If you want to supercharge your energy levels without using a pre-workout supplement, creatine is a good way to go about it.
While creatine will improve your ability to generate force, though, it won’t provide the same stimulation as caffeine or a pre-workout would so you’ll have to find another way to get pumped up before the big lift.
Smoothies may seem like an odd alternative for pre-workouts, but they can work well if you’re looking for a short-term sugar rush.
While we often think of a sugar rush as a bad thing, the glucose can be just what we need to power through a workout when it comes from healthy fruits.
Some of the best fruits to throw into your smoothie include bananas, blueberries, and apricots.
The downside of smoothies is that you will be consuming a significant amount of sugar, so you can’t rely on it as a daily pre-workout replacement if you’re concerned about consuming too much.
Frequently Asked Questions About Pre Workouts
How long does pre workout take to wear off?
Generally, it takes between 2-3 hours for pre-workout to wear off and leave your system.
This should give you more than enough time to power through your workout routine.
It also means that if you plan on sleeping after an evening workout, you need to time your supplementation well.
Is pre workout bad for you?
Pre-workouts aren’t necessarily bad for you, but there are some commonly reported side effects associated with them.
These side effects include headaches, stomach ache, skin irritation, and a sensation of tingling.
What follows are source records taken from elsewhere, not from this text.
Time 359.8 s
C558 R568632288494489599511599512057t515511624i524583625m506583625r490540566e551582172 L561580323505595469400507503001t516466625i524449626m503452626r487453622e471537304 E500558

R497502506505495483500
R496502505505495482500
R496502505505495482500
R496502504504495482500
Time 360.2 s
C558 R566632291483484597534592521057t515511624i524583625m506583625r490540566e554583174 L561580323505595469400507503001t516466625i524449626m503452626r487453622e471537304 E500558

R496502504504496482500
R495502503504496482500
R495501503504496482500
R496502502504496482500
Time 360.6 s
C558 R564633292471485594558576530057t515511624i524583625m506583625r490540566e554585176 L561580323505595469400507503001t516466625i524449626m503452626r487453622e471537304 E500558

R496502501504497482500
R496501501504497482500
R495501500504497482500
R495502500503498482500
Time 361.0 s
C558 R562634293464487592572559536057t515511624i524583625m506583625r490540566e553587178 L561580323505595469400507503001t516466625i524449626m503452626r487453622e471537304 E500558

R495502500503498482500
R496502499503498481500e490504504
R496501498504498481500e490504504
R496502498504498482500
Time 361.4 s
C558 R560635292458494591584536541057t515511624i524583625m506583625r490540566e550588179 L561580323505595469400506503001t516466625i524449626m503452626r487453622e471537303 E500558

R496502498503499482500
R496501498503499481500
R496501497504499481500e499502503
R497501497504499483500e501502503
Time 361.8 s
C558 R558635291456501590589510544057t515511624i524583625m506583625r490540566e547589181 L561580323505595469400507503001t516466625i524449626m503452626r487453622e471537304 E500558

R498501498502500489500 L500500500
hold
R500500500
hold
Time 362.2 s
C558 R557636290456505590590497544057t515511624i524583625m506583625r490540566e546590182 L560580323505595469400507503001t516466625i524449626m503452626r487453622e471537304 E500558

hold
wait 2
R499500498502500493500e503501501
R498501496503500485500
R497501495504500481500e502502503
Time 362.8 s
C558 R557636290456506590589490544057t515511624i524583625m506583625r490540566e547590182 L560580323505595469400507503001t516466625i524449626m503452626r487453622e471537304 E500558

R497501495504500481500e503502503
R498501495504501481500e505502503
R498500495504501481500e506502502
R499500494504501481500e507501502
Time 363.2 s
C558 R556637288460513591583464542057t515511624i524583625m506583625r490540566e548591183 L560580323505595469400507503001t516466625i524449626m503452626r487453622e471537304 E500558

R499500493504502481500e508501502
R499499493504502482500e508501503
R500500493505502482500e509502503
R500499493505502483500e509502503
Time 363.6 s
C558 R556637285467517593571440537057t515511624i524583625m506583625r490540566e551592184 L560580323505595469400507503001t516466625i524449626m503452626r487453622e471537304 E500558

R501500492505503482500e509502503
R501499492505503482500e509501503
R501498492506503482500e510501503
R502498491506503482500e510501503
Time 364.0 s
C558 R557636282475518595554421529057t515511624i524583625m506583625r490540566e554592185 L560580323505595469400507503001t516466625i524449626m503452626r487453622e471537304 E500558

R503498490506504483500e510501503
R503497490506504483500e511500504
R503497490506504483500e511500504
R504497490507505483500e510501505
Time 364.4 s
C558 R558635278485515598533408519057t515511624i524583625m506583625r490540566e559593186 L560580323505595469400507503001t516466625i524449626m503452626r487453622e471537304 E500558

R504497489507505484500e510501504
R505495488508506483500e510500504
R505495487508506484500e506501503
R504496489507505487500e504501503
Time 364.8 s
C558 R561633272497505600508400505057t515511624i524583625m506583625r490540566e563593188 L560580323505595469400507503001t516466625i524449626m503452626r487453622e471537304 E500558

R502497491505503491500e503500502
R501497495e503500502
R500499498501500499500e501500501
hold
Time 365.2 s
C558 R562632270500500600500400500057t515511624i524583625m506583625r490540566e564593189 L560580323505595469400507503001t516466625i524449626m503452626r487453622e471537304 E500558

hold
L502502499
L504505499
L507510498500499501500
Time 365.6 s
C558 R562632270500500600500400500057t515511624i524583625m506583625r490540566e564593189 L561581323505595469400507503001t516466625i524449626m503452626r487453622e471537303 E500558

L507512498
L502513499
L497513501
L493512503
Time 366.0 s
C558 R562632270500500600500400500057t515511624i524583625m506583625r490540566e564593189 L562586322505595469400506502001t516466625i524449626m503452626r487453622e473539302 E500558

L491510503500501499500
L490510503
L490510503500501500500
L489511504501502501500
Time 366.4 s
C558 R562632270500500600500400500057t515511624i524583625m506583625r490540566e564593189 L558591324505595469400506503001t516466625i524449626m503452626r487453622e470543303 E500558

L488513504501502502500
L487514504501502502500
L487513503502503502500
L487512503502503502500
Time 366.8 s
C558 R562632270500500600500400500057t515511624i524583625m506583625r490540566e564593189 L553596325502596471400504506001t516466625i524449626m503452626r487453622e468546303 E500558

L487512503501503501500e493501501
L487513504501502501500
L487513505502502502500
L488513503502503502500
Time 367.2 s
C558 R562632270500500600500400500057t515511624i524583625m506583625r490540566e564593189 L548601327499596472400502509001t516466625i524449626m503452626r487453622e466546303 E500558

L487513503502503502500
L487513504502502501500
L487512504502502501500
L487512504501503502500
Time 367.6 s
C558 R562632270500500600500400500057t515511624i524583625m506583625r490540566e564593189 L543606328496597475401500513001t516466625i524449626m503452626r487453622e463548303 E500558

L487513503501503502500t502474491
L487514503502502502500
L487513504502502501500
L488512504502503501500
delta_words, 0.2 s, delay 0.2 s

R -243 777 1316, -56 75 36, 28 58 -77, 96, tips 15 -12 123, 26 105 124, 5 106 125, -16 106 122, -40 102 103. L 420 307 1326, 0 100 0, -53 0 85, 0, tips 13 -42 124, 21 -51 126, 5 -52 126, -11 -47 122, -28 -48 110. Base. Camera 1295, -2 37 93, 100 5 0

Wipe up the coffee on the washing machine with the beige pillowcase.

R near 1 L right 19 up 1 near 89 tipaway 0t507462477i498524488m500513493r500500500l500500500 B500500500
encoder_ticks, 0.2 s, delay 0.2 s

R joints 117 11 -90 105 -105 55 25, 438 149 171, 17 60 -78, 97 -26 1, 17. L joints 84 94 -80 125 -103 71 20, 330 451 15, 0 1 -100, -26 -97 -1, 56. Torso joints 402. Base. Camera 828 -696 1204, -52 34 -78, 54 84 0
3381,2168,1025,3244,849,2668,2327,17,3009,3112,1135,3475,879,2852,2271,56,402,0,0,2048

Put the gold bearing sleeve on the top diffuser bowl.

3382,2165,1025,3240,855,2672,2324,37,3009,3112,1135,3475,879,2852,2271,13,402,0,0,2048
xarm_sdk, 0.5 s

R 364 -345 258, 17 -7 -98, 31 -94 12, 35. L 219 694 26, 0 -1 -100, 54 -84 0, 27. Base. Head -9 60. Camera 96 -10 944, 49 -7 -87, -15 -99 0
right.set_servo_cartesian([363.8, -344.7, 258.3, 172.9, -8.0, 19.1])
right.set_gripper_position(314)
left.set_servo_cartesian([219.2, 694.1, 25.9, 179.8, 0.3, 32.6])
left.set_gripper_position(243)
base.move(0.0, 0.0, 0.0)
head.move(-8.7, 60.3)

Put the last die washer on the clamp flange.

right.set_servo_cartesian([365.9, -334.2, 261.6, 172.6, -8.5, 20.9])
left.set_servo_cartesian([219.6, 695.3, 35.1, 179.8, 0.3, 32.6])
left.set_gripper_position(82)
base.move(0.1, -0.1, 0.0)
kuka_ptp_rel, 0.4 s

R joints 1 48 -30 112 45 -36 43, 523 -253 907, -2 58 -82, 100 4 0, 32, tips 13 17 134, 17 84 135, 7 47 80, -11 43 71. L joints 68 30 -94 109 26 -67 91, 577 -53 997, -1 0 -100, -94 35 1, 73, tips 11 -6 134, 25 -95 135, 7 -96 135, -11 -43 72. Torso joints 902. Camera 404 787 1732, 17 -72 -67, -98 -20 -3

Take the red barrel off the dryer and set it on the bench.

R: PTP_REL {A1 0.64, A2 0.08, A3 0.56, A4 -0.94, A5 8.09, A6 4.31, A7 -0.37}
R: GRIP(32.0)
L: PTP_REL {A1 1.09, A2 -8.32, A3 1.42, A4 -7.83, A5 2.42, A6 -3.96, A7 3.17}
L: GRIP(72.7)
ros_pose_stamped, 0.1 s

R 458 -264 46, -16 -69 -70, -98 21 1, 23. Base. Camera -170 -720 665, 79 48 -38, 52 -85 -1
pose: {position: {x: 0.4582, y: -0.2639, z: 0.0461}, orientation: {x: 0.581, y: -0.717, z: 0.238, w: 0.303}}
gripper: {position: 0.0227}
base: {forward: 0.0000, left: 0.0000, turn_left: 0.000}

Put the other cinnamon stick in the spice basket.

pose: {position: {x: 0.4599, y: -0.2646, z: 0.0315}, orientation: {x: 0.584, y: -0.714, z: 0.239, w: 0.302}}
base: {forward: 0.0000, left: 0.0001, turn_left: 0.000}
Pre-workout will also raise your heart rate, which can potentially be problematic when combined with strenuous cardio-based activity.
How often should I use pre-workout?
It’s up to you how often you use a pre-workout, and many people choose to take it on a daily basis, or before every workout.
The main thing to consider is whether or not you experience side effects when you take the supplement.
If you regularly get stomach issues or headaches, for example, you might not want to take it so regularly.
A Final Word From Energetic Lifestyle
Pre-workout is like rocket fuel that can propel your gains in the gyms and skyrocket your success.
If you’re fortunate enough not to feel side effects when you take it, then you can feel free to use it before every workout for the best results.